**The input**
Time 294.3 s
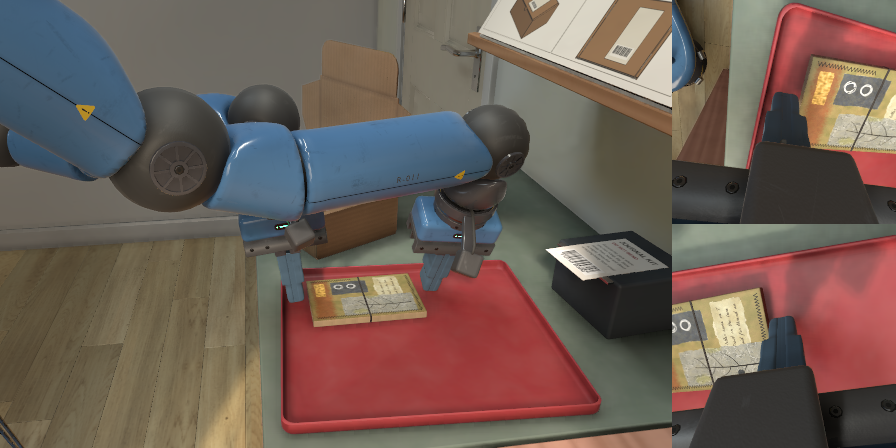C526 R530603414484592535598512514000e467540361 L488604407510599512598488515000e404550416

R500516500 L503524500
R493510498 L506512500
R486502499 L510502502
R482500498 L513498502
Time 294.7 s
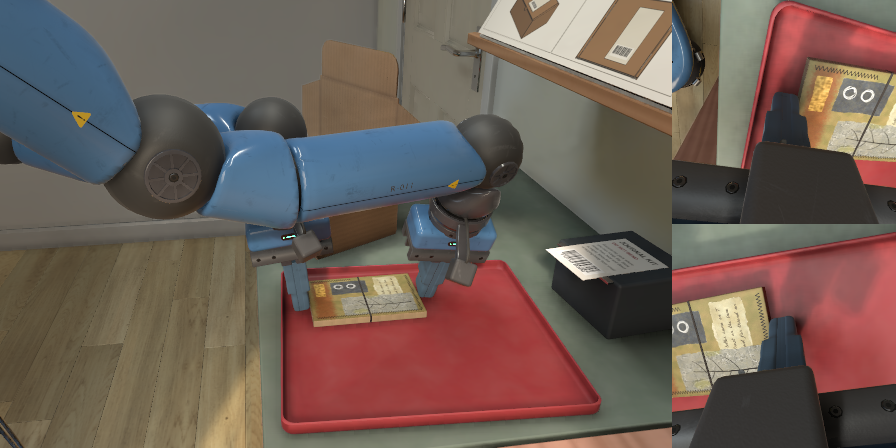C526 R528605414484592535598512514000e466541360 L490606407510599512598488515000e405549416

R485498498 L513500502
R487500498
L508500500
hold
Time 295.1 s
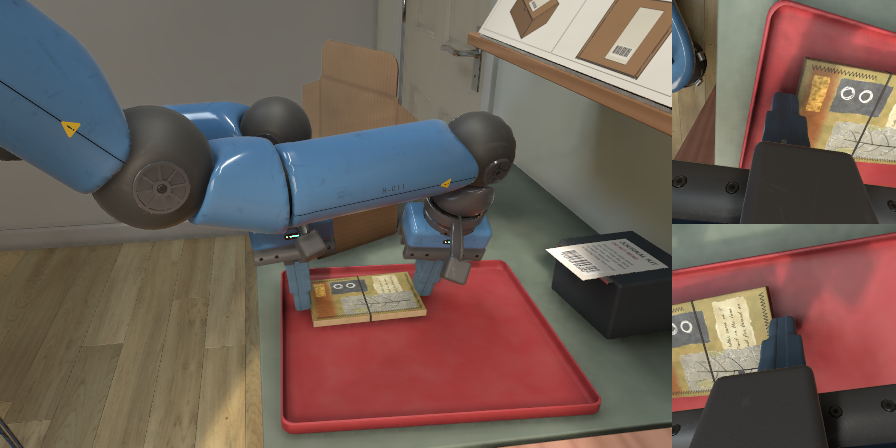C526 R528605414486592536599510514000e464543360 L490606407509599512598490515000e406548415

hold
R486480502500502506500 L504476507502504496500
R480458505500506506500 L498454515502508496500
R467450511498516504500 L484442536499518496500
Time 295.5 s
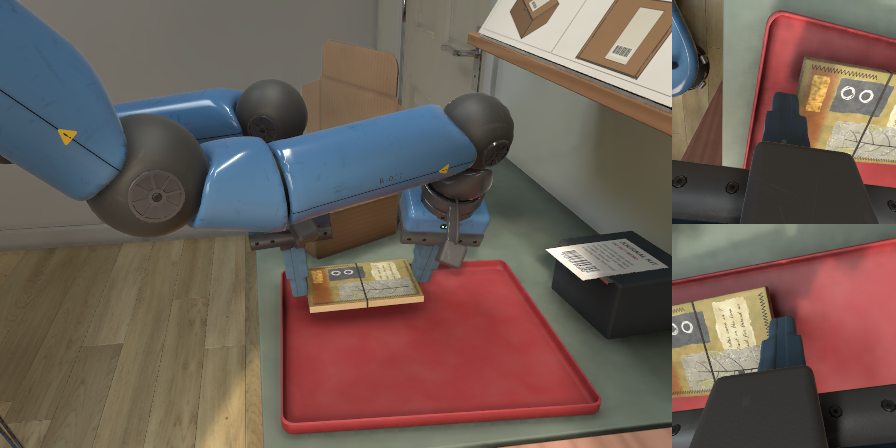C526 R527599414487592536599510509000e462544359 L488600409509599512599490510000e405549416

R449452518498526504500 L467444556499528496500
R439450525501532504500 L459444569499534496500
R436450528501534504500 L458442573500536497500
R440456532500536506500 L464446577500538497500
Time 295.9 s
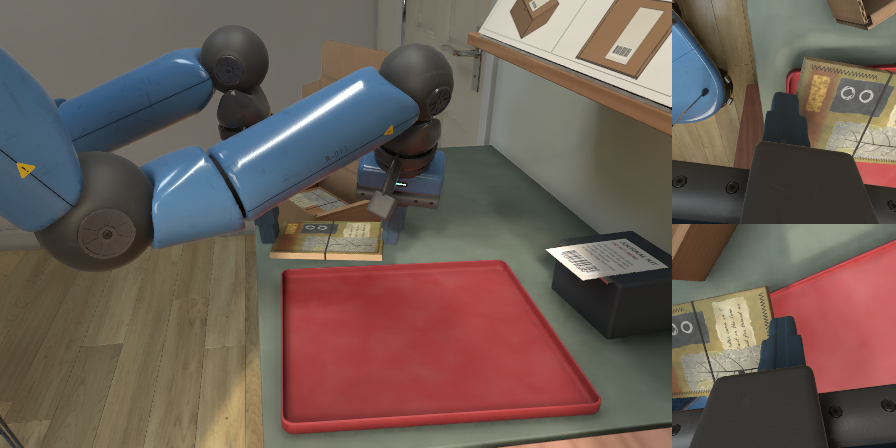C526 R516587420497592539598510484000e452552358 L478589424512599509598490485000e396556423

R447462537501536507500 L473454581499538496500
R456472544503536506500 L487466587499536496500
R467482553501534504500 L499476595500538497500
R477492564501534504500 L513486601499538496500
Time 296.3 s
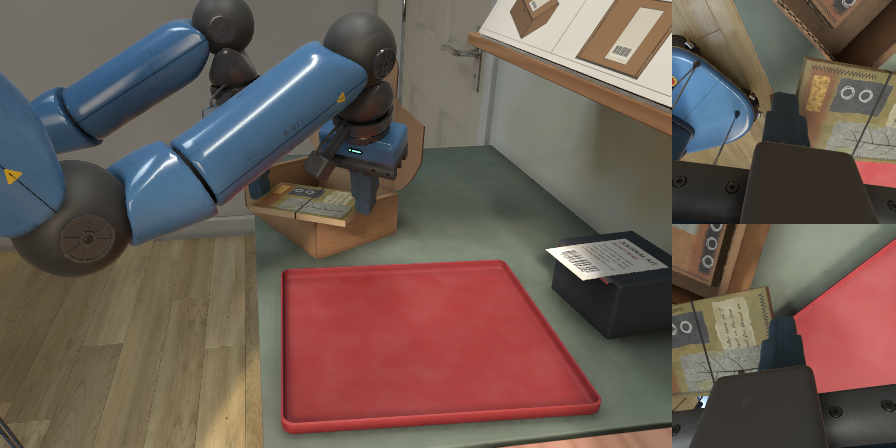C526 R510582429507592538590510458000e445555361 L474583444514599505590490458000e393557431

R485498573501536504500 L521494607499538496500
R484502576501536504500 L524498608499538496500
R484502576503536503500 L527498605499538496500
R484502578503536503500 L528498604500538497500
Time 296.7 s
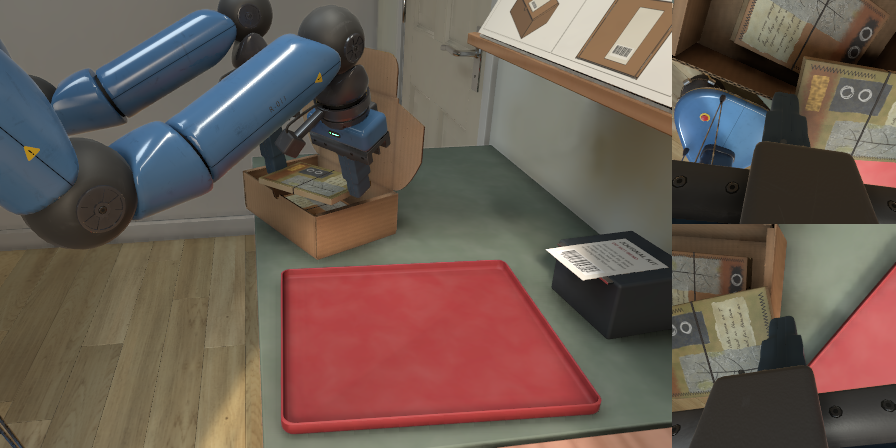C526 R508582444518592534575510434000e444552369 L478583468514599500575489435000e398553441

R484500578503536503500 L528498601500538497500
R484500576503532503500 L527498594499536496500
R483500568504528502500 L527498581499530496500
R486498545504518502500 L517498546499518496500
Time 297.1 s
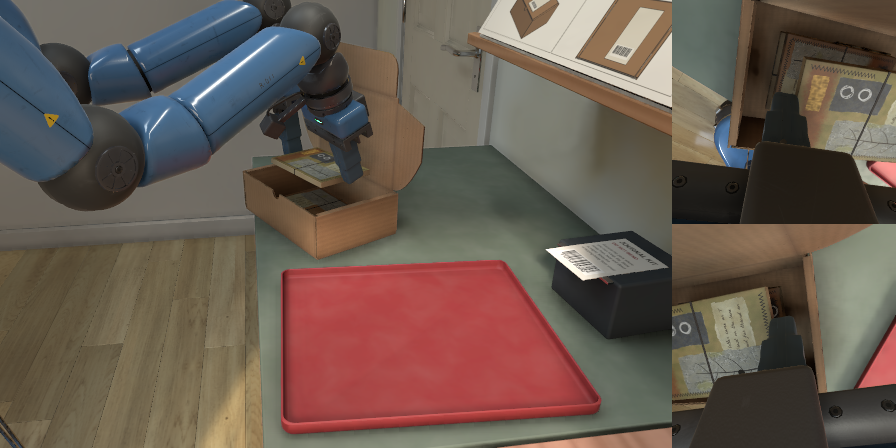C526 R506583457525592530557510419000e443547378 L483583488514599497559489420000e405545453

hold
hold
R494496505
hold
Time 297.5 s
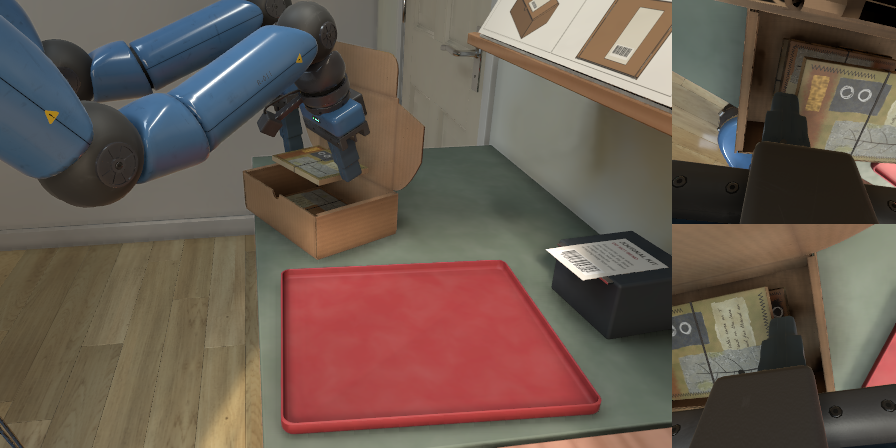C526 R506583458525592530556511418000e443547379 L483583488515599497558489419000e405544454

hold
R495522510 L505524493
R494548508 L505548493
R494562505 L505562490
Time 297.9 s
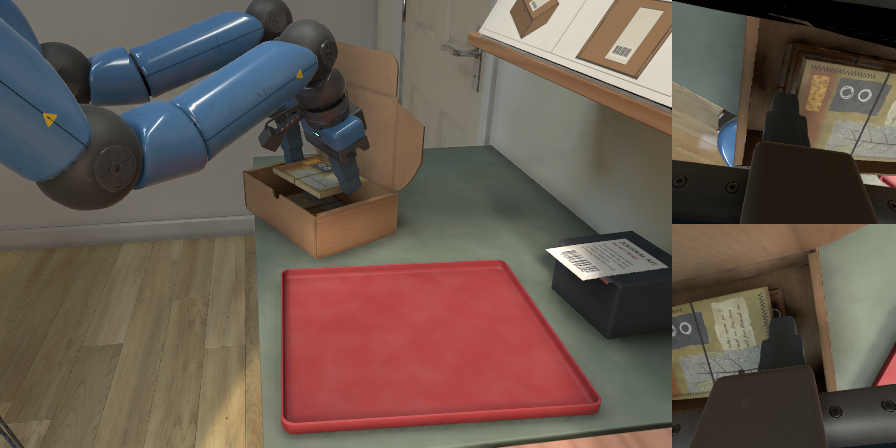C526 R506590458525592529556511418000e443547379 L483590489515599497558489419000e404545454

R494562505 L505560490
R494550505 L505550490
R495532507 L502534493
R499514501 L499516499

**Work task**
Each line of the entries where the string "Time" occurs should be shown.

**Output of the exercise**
Time 294.3 s
Time 294.7 s
Time 295.1 s
Time 295.5 s
Time 295.9 s
Time 296.3 s
Time 296.7 s
Time 297.1 s
Time 297.5 s
Time 297.9 s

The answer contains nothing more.